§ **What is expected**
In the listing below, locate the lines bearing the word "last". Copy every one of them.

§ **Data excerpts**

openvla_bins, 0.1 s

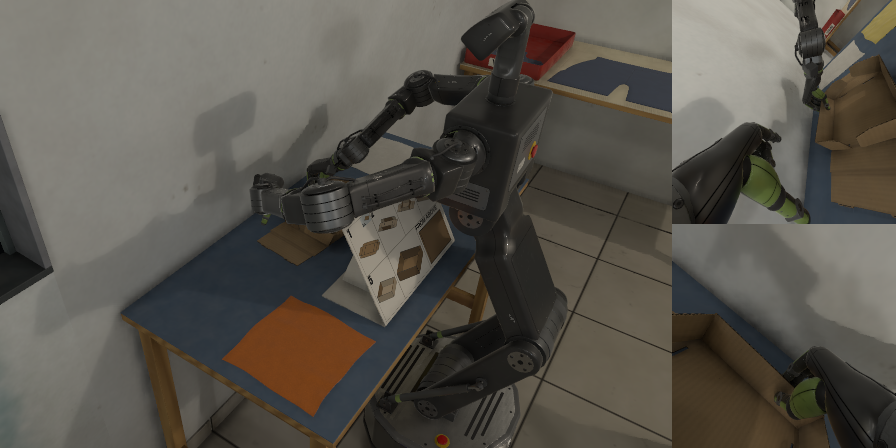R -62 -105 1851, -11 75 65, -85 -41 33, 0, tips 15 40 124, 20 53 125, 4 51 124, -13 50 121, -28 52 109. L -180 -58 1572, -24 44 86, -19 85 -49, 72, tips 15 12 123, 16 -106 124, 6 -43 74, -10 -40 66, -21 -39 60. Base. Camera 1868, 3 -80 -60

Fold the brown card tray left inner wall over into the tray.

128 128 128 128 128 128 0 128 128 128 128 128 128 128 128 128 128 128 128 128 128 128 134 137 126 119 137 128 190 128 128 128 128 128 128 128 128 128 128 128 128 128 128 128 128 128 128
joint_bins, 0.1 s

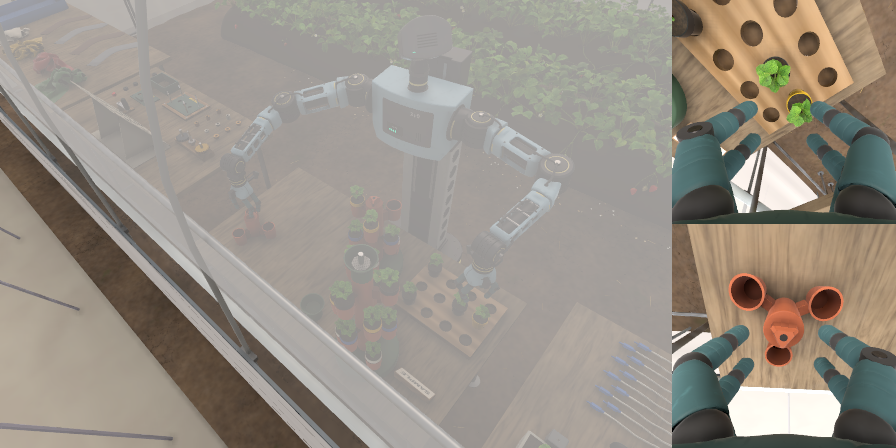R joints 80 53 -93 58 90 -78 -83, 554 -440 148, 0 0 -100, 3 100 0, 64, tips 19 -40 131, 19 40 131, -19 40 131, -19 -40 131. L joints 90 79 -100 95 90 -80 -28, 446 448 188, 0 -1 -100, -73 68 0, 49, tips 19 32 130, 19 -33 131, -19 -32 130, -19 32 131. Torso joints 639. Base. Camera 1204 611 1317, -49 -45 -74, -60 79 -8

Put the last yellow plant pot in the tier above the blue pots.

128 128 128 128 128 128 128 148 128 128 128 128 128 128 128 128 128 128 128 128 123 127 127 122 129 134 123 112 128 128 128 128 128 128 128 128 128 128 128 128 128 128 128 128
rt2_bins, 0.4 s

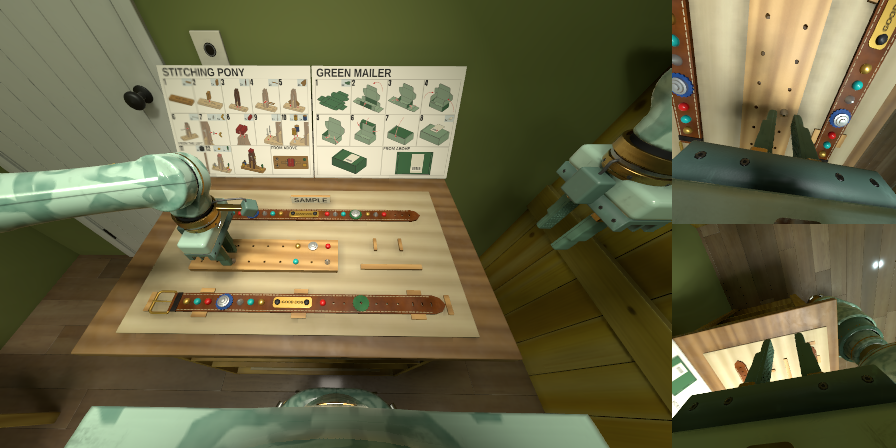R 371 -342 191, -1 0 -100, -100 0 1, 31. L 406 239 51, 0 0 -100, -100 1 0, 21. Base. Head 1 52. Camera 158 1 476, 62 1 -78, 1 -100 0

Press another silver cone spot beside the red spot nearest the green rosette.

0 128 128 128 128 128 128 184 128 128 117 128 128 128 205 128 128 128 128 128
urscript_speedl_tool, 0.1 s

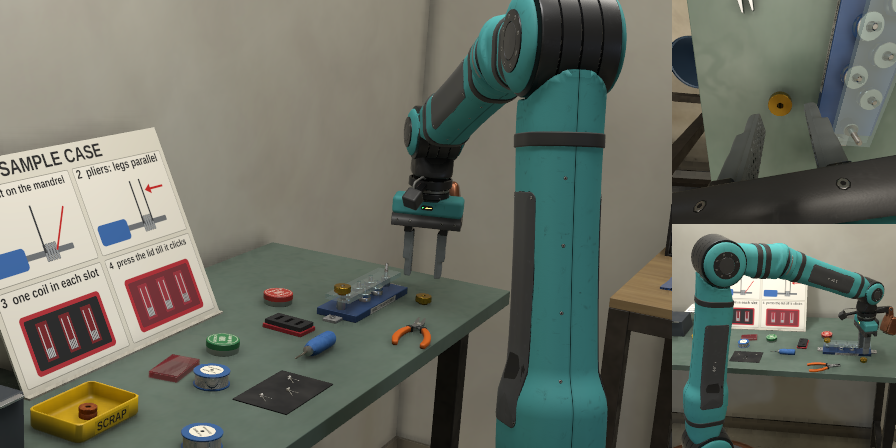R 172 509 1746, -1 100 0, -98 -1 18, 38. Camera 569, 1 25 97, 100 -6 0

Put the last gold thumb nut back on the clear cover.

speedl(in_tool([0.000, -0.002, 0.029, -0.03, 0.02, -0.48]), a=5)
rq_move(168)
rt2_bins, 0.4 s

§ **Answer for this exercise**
Put the last yellow plant pot in the tier above the blue pots.
Put the last gold thumb nut back on the clear cover.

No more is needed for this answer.